Es en este aspecto en el que hay mucho que recomendar en el reciente libro de Kevin J. Mitchell que hoy comento (Princeton University Press, 2023). Pues, aunque probablemente no le cuente nada nuevo a cualquier científico que sea suficientemente experto las bases de la teoría de la evolución, de la biología humana y de la ciencia cognitiva, sin embargo, sintetiza admirablemente todos esos conocimientos para presentar de manera clara y comprensible un cuadro sinóptico completo de todo lo que hoy sabemos acerca de cómo y por qué tienen lugar los procesos cognitivos, de motivación y de toma de decisiones en los individuos de la especie humana.

Este cuadro se asemeja mucho, según creo, al que yo esbozaba en las tres conclusiones que más arriba he expuesto: el de unos procesos radicalmente condicionados por causas físicas  y psíquicas (que, a su vez, en última instancia también son físicas), funcionalmente orientados a asegurar y mejorar la capacidad de adaptación de la especie a su medioambiente; procesos causales, pues, pero dotados de un elevado grado de indeterminación y aleatoriedad; y procesos, en fin, que se hallan estadísticamente conectados con ciertas características de los procesos mentales de los individuos.

Todo esto es lo que se expone, de manera admirable (divulgativa, pero rigurosa), en los primeros nuevo capítulos de libro, aquellos cuya lectura me parece altamente recomendable. Luego, en lo que queda de libro, el autor viene a defender su tesis (filosófica) de que este estado de cosas acabado de exponer equivale, desde el punto de vista práctico, al libre albedrío, que ampararía y justificaría las prácticas de atribución de responsabilidad moral. He de confesar, sin embargo, que esta última parte filosófica me parece más bien endeble desde un punto de vista teórico: aun compartiendo su conclusión, creo que no se aportan los argumentos necesarios para justificarla. Y ello, porque -como he señalado más arriba- en realidad la justificación de dichas prácticas no depende tanto de cómo sean los hechos naturales acerca de la mente humana, cuanto de cómo son o deben ser sus prácticas de interacción social (cuestión sobre la que el libro apenas profundiza).

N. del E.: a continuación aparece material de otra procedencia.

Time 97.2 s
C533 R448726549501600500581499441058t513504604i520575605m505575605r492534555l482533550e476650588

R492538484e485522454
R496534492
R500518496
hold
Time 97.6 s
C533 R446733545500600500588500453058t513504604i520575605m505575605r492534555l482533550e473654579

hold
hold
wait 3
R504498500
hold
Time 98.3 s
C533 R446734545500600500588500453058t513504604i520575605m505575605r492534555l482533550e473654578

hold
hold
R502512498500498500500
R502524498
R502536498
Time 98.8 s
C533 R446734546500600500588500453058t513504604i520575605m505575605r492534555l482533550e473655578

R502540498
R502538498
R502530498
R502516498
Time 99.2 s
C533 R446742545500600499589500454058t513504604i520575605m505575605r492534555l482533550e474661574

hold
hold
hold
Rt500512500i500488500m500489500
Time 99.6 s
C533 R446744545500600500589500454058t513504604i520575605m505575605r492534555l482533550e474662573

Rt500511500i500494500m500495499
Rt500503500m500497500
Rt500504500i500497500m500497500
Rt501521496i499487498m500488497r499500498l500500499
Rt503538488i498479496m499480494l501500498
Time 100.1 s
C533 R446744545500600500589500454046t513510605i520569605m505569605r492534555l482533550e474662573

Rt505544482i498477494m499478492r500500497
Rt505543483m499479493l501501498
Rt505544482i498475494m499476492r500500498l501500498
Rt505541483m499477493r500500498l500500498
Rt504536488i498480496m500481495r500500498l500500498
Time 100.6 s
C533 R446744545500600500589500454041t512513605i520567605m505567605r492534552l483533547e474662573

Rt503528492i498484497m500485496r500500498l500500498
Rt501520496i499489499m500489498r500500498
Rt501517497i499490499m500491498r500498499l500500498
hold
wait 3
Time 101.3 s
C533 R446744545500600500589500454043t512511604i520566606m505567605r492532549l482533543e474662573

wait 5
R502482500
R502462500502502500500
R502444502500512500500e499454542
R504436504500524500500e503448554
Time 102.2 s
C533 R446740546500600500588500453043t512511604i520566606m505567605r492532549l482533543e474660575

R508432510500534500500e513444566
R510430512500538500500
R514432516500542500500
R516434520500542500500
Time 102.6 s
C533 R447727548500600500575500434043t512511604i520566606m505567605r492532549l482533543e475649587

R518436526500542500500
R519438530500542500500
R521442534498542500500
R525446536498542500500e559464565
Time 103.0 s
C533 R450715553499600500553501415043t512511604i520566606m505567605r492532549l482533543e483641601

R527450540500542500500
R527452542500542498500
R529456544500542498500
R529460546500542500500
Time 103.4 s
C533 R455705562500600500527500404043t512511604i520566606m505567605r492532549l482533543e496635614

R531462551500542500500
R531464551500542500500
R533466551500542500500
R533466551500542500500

Sea como sea, lo repito: cualquiera que esté interesado en las cuestiones de la mente humana, la acción y la responsabilidad moral tiene mucho que aprender (salvo que sea ya un experto) de la explicación científica acerca de las dos primeras cuestiones que el libro contiene. Y que proporciona una base empírica imprescindible para las elaboraciones filosóficas y jurídicas más sofisticadas que, en este ámbito, estamos necesitando.